Infertility is one of the commonest conditions affecting the reproductive age group of 20 to 45 yrs. Infections, toxins and occupational hazards are the main causes of infertility with half of them being due to or including male factors. Men can reduce their risk of infertility by;

 

  • Avoiding drugs and smoking. They should also reduce their alcohol intake as this can contribute to male infertility
  • Avoid high temperatures as it affects sperm production even though temporarily. Wear loose pants, use a shower instead of hot tubs and steam baths and avoid riding motorbikes
  • Exercise regularly
  • Maintaining a healthy lifestyle by eating a balanced diet. Obesity is directly related to testosterone levels; a hormone responsible for sperm production. A recent study even confirmed that it takes obese couples 55-59% longer to conceive as compared to their non-obese counterparts. Eating a balanced diet provides the necessary nutrients to optimize sperm function and minimize the effects of factors which may otherwise damage the sperm.
  • Avoiding exposure to industrial and environmental toxins, paints and petrochemicals that may damage and impact sperm production.

 

If we see fertility as a shared responsibility that it is, we can be stronger together as we prevent and manage the condition.
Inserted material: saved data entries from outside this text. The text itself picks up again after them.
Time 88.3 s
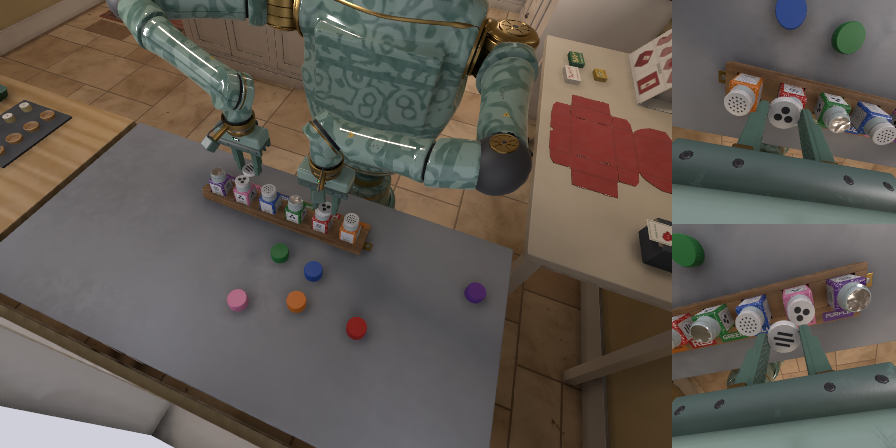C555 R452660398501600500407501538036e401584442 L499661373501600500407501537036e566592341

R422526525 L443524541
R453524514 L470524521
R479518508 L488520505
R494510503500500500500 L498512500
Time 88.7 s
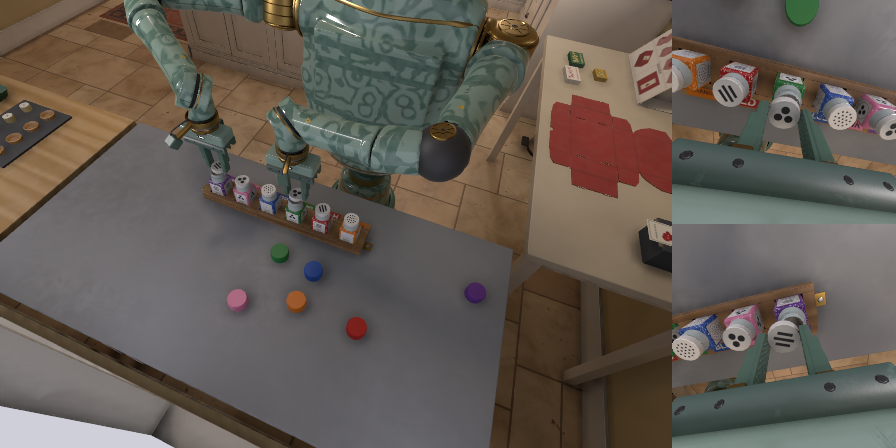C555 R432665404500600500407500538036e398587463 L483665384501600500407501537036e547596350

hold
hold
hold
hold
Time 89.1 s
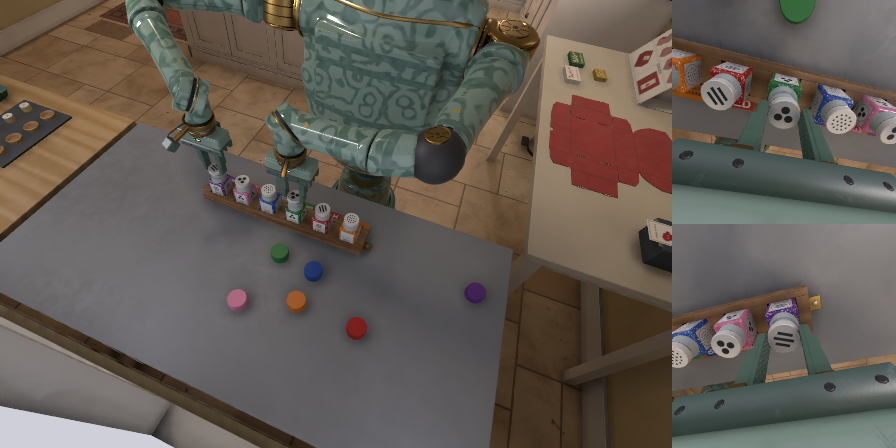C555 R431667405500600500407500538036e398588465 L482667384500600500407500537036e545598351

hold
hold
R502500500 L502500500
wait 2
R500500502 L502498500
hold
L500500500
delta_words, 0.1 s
This entails;

 

  • Following the points listed above to reduce chances of infertility
  • Men should be men enough to accept when there’s a problem and be ready to offer their support
  • Couples should get tested together. This will ensure that the women do not carry all the blame
  • It is also very important to support each other as infertility is not a simple issue. It weighs you down and it means the world to know that someone has got your back no matter what.